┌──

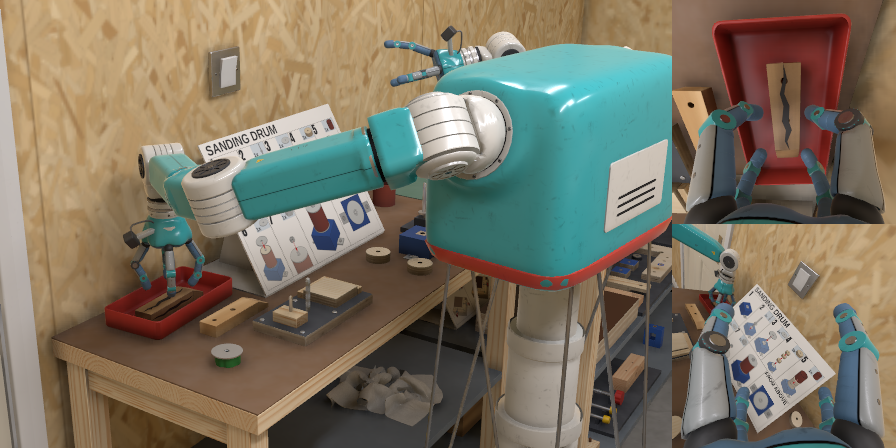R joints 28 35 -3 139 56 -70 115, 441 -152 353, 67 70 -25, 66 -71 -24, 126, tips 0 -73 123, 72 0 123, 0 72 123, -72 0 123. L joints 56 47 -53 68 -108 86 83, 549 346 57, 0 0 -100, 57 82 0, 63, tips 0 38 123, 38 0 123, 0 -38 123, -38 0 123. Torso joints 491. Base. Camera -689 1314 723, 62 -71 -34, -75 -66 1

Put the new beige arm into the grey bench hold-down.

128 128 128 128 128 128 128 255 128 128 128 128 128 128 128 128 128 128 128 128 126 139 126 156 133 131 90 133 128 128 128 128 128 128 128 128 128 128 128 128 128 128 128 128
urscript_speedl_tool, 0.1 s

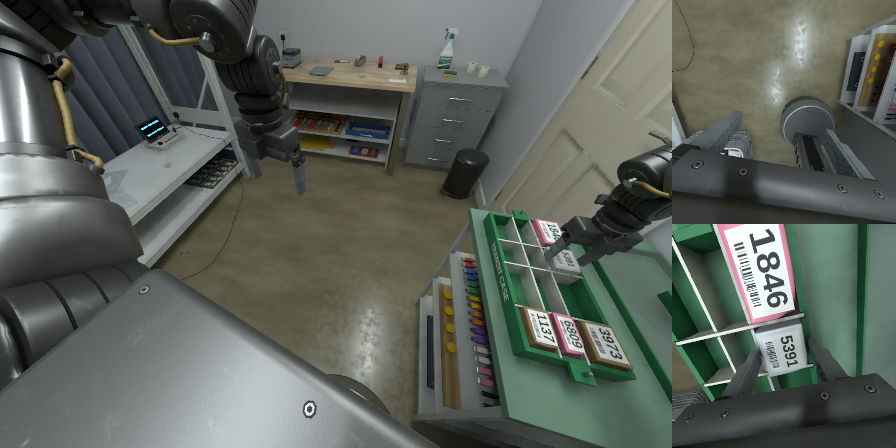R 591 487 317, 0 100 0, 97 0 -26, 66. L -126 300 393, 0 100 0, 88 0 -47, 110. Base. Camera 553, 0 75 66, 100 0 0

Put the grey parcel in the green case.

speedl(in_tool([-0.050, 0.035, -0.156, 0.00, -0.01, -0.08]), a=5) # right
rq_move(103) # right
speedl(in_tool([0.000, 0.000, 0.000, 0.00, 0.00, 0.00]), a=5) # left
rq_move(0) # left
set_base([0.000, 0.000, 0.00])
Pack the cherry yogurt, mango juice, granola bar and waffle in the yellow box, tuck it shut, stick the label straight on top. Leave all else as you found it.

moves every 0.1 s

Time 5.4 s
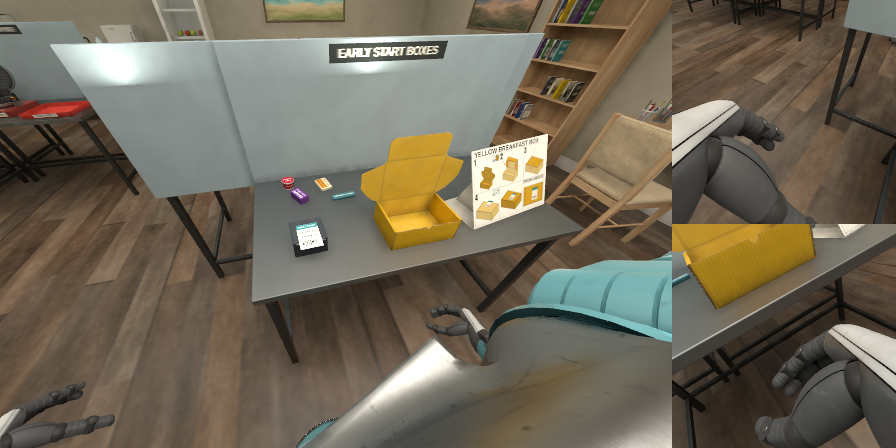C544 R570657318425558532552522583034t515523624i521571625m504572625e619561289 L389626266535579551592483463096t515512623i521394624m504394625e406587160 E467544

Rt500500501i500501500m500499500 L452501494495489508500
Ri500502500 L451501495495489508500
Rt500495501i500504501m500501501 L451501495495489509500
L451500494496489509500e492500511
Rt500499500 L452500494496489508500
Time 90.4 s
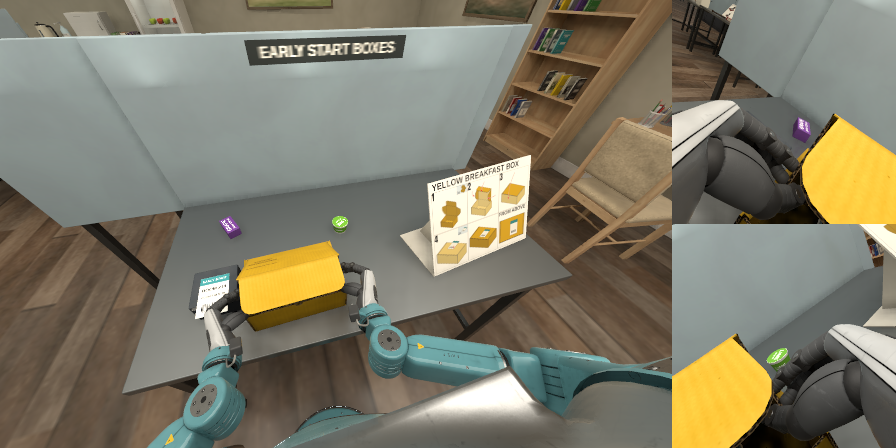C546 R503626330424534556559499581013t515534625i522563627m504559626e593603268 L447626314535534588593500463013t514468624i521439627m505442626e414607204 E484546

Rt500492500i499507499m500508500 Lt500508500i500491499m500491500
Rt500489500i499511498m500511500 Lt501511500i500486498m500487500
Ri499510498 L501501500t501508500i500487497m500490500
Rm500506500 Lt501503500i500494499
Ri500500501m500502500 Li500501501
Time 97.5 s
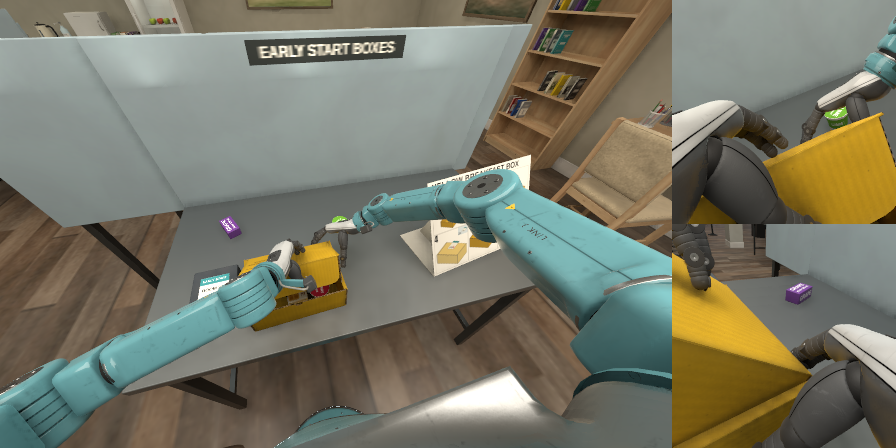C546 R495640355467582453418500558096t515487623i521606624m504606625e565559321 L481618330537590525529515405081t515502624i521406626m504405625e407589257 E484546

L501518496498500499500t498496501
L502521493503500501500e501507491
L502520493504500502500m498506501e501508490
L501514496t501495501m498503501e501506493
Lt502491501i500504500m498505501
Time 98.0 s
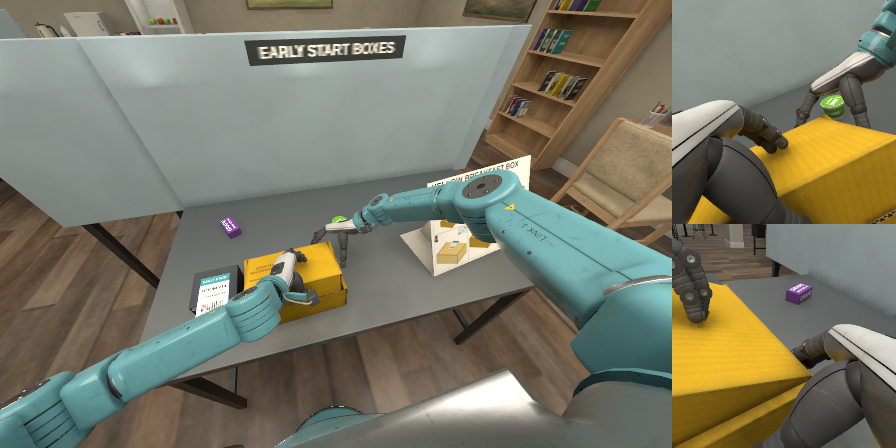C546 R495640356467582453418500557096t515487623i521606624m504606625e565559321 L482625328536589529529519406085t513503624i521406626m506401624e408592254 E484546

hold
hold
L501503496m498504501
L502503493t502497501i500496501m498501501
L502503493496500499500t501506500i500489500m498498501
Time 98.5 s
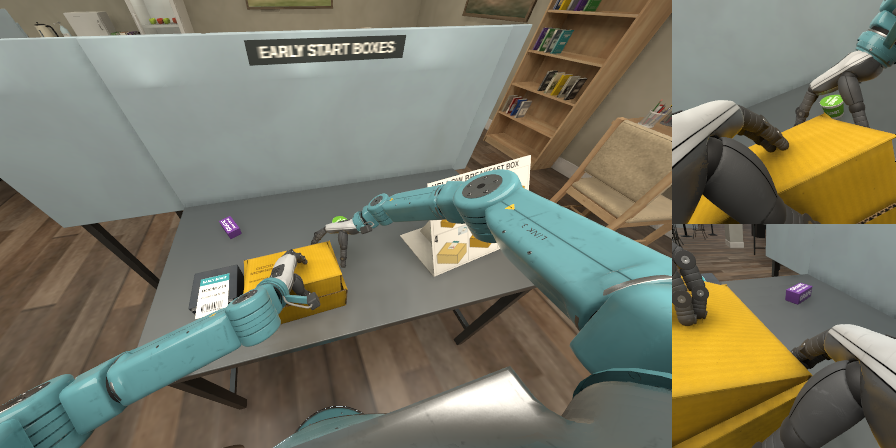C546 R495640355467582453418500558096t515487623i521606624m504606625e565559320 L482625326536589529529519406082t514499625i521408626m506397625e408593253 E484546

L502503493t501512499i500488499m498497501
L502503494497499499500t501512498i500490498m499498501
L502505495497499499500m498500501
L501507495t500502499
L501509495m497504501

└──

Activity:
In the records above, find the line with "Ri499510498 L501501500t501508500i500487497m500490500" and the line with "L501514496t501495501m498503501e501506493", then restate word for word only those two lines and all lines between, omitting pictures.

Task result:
Ri499510498 L501501500t501508500i500487497m500490500
Rm500506500 Lt501503500i500494499
Ri500500501m500502500 Li500501501
Time 97.5 s
C546 R495640355467582453418500558096t515487623i521606624m504606625e565559321 L481618330537590525529515405081t515502624i521406626m504405625e407589257 E484546

L501518496498500499500t498496501
L502521493503500501500e501507491
L502520493504500502500m498506501e501508490
L501514496t501495501m498503501e501506493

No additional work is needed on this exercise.